Appletons' Cyclopædia of American Biography/Porter, Rufus

PORTER, Rufus, inventor, b. in West Boxford, Massachusetts, 1 May, 1792; d. in New Haven, Connecticut, 13 Aug., 1884. He early showed mechanical genius. In 1807 his parents apprenticed him to a shoemaker, but he soon gave up this trade, and occupied himself by playing the fife for military companies, and the violin for dancing parties. Three years later he was apprenticed to a house-painter. During the war of 1812 he was occupied in painting gun-boats, and as fifer to the Portland light infantry. In 1813 he painted sleighs at Denmark, Me., beat the drum for the soldiers, taught others to do the same, and wrote a book on the art of drumming, and he then enlisted in the militia for several months.
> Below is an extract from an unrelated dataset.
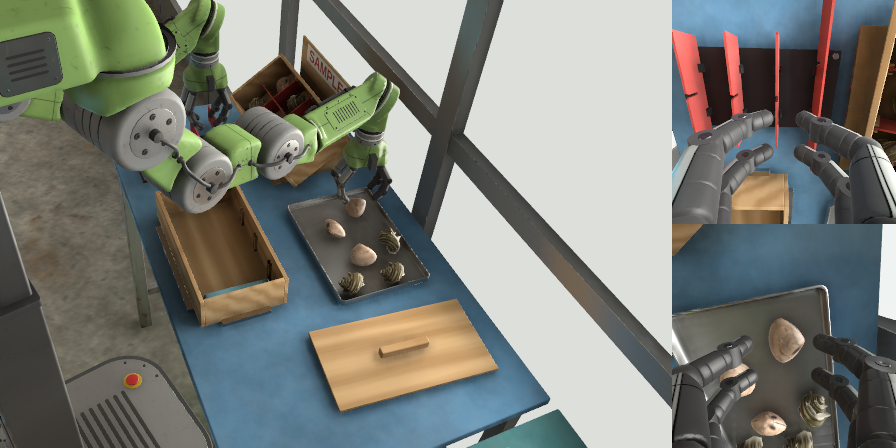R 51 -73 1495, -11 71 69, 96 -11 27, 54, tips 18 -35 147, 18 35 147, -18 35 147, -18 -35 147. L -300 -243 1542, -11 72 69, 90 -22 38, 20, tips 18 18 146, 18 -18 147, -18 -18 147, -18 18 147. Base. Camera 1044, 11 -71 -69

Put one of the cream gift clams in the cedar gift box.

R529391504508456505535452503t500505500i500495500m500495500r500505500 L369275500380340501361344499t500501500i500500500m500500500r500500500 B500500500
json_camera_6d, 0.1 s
Subsequently he was a teacher, but was unable to remain in one place, and so led a wandering life. In 1820 he made a camera-obscura with a lens and a mirror so arranged that with its aid he could draw a satisfactory portrait in fifteen minutes. With this apparatus he travelled through the country until he invented a revolving almanac, when he at once stopped his painting in order to introduce his latest device. His next project was a twin boat to be propelled by horse-power, but it proved unsuccessful, and he turned to portrait-painting again. In 1824 he began landscape-painting, but relinquished it to build a horse flat-boat. He invented a successful cord-making machine in 1825, and thereafter produced a clock, a steam carriage, a portable horse-power, corn-sheller, churn, a washing-machine, signal telegraph, fire-alarm, and numerous other articles. In 1840 he became editor of the “New York Mechanic,” which prospered, and in the following year he moved it to Boston, where he called it the “American Mechanic.” The new art of electrotyping there attracted his attention, and he gave up editorial work in order to occupy himself with the new invention. He devised at this period a revolving rifle, which he sold to Col. Samuel Colt for $100. In 1845 he returned to New York and engaged in electrotyping, and about this time he founded the “Scientific American,” the first issue of which bears the date 28 Aug., 1845. At the end of six months he was glad to dispose of his interest in the paper, and then occupied himself with his inventions. These included a flying-ship, trip-hammer, fog-whistle, engine-lathe, balanced valve, rotary plough, reaction wind-wheel, portable house, thermo-engine, rotary engine, and scores of others.